Not wanting to leave the issue dangling, the court specifically ordered that the proposed payments were for A.N.’s sole benefit. Furthermore, ruled the court, the Medicaid agency could not later object to the payments if anyone made an application for coverage for A.N. The Medicaid agency, not wanting to be bound by the court’s order, formally appeared in the case for the first time just to appeal that result.
The Appellate Division of the New Jersey Superior Court (the intermediate appellate level in New Jersey) agreed with Medicaid. Fine for the trial court to give the trustee directions, said the appellate judges. Fine to decide the payments are in A.N.’s best interests. But you don’t get to decide Medicaid eligibility questions. The agency makes those determinations in the first instance, and if someone appeals, then and only then can the courts get involved. In the Matter of A.N., April 16, 2013.

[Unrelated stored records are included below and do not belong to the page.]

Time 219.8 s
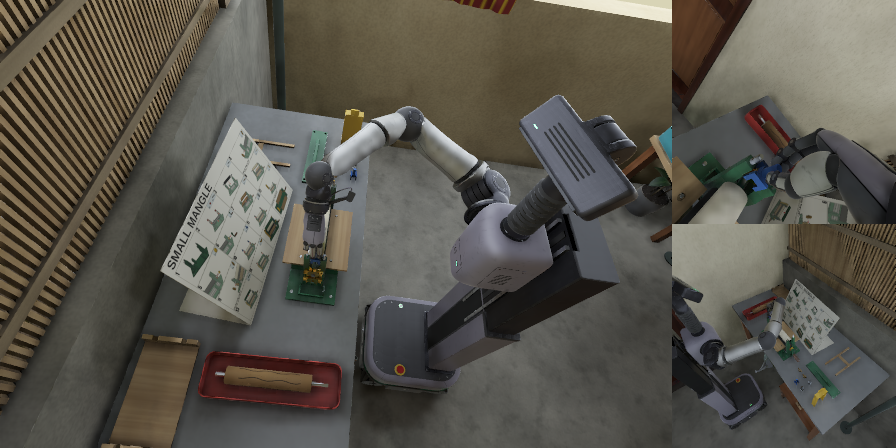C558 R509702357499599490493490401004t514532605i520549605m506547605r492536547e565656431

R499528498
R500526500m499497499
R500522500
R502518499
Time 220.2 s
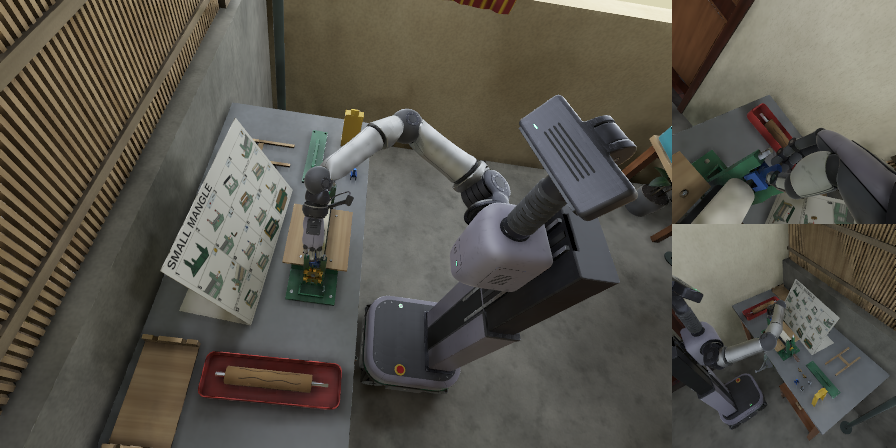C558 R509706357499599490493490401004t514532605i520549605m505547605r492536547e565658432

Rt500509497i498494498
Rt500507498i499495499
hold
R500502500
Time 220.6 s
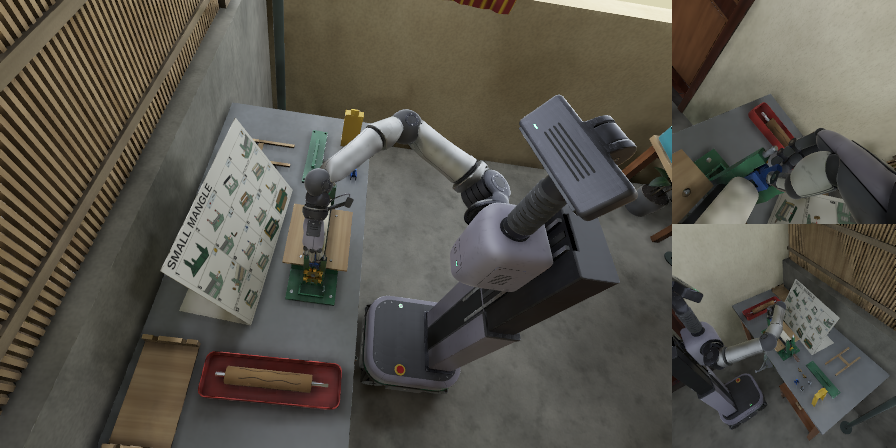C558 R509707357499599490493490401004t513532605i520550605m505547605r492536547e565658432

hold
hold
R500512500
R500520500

So what does that mean for Arizonans, for trustees of special needs trusts and for families? A number of lessons can be gleaned from the holding:
- State Medicaid agencies are not necessarily bound by court interpretations of trust rules, even if they have advance notice of the pending court resolution. The Medicaid meaning of a phrase like “sole benefit” — and, for that matter, its applicability — is first a question for the agency.
- What is best for a trust beneficiary might not also be the most effective for Medicaid purposes. It’s hard to see how allowing A.N.’s mother to lose her house could ever be in A.N.’s best interests — or even how it could be tolerable. But it doesn’t follow that Medicaid eligibility would be easy to resolve.
- Medicaid eligibility is typically more restrictive than private insurance. It’s a very good thing for A.N. that her father continues to be covered by his employer’s policy. Time and again we see parents who are locked in to a current job situation precisely because of insurance coverage like A.N.’s father’s.
- Though unspoken in the New Jersey appellate decision, the effect of the Affordable Care Act (“Obamacare” to both supporters and opponents) will be profound in some special needs trust cases. If A.N.’s trust can purchase insurance equivalent to that provided through her father’s employer, the entire family’s options (and the court’s ability to supervise the trust effectively) will be enhanced. We do not yet know whether that possibility will be completely or even partially realized.
Would the same procedural result be reached by Arizona courts in similar facts? We do not know for certain, but it seems likely that it would. But we are confident that the profound questions — about how to balance parental responsibility for food, housing and care with the availability of significant trust assets in similar circumstances — will continue to challenge us in the administration of special needs trusts.